Archive pour mai, 2008

Grandes inondations à Liège aux XVème et XVIème siècle

29 mai 2008

“Les annales de la ville de Liège font mention aux XVe et XVIe siècles de quelques grandes inondations de la Meuse, dont on ne retrouve aucune trace sur le cours supérieur du fleuve, appartenant aujourd’hui à la France. Cependant, il n’est pas invraisemblable de croire qu’elles aient pu s’y faire sentir, et c’est pourquoi nous croyons devoir rapporter les extraits suivants d’un historien de Liège:
1463. — « Il arriva une inondation prodigieuse. Le faubourg de Sainte-Marguerite regorgeait si prodigieusement d’eaux boueuses, qu’après qu’elles furent retirées, elles laissèrent un limon de la hauteur d’un homme-, de là, étant venues avec furie dans la cité, elles gagnèrent le maître-autel de l’église Saint-Séverin, puis entraînant tout ce qui se trouvait sur leur passage, elles portèrent la désolation jusqu’à l’extrémité de la ville. »
1541. — « Au mois d’avril, les eaux vinrent fondre dans la ville, d’une telle furie, que depuis la porte Sainte-Marguerite jusqu’à la rue du Pont, c’était ni plus ni moins qu’une rivière navigable; les eaux qui descendaient de Pierreuse, comme des torrents, ayant gagné le palais, furent inonder la cathédrale, levèrent le pavé de marbre, et les eaux poussèrent jusqu’au maître-autel. »
1560. — « Cette année fut très-affligeante pour le pays, à raison des fréquentes inondations causées par des pluies continuelles, qui désolèrent si généralement les villes et les campagnes, que l’évêque, considérant que c’était la troisième année de stérilité de vin, obligea les créanciers de remettre une partie des cens à leurs vignerons. » “

Les inondations en France depuis le VIe siècle jusqu’à nos jours, Maurice Champion, 1865


Les phénomènes naturels à Liège
Liège au 16ème siècle

Au 11ème siècle, Liége est la nourrice des arts

27 mai 2008

« Au onzième siècle, l’Église de Liége était le centre d’un grand mouvement intellectuel; elle avait à sa tête des hommes remarquables par leur vertu et leur savoir; ses écoles attiraient des élèves de tous les pays de l’Europe. Liége passait pour la nourrice des arts (*) ; sa science était proverbiale.

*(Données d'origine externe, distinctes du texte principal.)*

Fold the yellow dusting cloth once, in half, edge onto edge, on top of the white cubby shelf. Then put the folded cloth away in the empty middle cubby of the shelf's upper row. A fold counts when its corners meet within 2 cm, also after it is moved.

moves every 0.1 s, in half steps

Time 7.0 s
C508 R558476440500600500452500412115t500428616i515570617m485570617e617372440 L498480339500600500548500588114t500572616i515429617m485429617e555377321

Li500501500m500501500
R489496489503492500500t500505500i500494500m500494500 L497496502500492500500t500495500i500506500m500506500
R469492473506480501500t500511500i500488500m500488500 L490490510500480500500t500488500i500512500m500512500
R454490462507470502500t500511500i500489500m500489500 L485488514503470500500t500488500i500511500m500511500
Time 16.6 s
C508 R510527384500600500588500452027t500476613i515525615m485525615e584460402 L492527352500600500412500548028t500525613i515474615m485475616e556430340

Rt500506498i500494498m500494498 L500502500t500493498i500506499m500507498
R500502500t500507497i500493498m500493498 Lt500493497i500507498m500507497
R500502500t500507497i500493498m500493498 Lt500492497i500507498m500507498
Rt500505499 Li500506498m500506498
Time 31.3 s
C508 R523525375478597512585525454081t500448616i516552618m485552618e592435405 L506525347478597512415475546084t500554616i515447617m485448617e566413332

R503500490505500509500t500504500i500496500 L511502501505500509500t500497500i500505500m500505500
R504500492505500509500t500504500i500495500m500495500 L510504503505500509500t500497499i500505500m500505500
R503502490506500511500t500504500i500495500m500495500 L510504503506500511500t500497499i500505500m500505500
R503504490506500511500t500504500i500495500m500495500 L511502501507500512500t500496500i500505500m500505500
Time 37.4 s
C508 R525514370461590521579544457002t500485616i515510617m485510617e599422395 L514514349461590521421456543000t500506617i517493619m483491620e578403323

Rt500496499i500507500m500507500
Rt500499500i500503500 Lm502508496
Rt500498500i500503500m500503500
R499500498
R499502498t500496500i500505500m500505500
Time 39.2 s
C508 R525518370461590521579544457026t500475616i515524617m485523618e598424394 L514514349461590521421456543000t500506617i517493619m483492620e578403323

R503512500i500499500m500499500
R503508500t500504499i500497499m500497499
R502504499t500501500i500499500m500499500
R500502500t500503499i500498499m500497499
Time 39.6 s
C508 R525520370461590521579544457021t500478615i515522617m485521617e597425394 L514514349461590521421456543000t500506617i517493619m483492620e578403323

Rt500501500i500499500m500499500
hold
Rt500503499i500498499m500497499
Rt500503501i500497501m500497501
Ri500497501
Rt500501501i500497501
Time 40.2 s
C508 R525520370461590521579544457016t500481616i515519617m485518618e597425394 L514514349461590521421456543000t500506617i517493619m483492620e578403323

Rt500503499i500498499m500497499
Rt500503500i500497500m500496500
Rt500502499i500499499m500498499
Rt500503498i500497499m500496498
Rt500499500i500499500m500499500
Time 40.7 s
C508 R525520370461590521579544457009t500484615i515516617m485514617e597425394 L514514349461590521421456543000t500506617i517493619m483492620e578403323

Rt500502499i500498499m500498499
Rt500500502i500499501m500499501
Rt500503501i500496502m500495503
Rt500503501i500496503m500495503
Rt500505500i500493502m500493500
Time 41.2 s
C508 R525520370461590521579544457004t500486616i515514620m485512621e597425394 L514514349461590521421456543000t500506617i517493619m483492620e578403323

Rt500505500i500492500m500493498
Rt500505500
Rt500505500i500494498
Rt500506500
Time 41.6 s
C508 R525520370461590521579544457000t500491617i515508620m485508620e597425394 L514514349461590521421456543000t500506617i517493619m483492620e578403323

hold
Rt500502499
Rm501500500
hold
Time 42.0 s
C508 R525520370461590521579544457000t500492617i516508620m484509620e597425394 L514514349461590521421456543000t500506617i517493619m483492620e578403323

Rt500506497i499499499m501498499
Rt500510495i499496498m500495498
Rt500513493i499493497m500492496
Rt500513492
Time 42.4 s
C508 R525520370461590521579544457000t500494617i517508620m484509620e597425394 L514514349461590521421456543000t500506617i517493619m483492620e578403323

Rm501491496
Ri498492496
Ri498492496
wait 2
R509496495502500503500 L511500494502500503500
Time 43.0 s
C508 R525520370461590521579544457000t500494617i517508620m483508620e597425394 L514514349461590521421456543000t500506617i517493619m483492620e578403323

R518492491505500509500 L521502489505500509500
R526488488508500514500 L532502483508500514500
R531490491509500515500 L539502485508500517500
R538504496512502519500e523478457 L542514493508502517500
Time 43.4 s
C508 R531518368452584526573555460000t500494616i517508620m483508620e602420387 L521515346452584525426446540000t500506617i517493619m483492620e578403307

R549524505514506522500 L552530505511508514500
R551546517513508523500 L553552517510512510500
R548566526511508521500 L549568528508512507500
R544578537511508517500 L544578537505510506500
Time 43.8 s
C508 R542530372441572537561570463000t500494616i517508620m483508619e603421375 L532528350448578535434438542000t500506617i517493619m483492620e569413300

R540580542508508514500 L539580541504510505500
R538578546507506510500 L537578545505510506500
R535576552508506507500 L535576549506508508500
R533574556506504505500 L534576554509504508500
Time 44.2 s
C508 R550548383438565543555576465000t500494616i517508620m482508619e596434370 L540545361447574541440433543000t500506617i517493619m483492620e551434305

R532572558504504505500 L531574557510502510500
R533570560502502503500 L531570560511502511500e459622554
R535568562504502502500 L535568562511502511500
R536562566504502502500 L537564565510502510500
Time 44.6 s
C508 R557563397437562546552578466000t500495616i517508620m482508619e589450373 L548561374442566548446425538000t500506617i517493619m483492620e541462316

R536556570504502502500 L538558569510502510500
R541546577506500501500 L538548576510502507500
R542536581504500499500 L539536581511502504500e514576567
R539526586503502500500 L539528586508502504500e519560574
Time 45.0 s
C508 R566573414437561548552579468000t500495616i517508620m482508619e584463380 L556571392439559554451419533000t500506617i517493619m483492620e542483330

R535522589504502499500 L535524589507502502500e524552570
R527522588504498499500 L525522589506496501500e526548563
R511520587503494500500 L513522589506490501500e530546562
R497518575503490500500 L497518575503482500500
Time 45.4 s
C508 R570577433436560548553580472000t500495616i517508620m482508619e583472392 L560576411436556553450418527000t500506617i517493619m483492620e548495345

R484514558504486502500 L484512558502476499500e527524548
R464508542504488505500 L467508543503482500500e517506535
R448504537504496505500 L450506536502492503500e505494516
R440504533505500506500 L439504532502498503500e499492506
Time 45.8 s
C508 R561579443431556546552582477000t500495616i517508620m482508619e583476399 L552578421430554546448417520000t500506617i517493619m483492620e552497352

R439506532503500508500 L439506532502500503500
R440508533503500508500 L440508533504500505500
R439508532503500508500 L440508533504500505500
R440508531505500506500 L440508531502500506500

(*) — “Legia, magnarum quondam artium nutricula”. (Adelmanni, Scholastici Rythmi, ap. Boulquet, T. XI, pag. 439.)
— Le scolastique Gozechinus dit que Liége est une Athènes pour les lettres et la philosophie et une Rome pour la religion. (Epist., a. 106O, ap. Bouquet, T. XI, pag.501. )
— L’abbé d’Ursperg dit dans sa chronique (a. 1117) : “Leodium studiis litterarum prœ cœteris optime famosa.” «

Études sur l’histoire de l’humanité, F. Laurent, Paris, 1865


L’art à Liège
11ème siècle à Liège
Sciences et techniques à Liège

Les Liégeois , “têtes de houille”

18 mai 2008

“Liège, en latin Leodum ou Leodicum - était une ville créée par les Mérovingiens au confluent de la Meuse et de l’Ourthe. Hérissé de hauts fourneaux, son territoire était par ailleurs creusé de mille galeries souterraines d’où l’on extrayait du charbon de pierre, appelé houille, sorte de matière noire qui avait l’apparence d’une pierre luisante et qui avait valu aux indigènes le sobriquet de “têtes de houille” dont, du reste, ils s’enorgueuillissaient.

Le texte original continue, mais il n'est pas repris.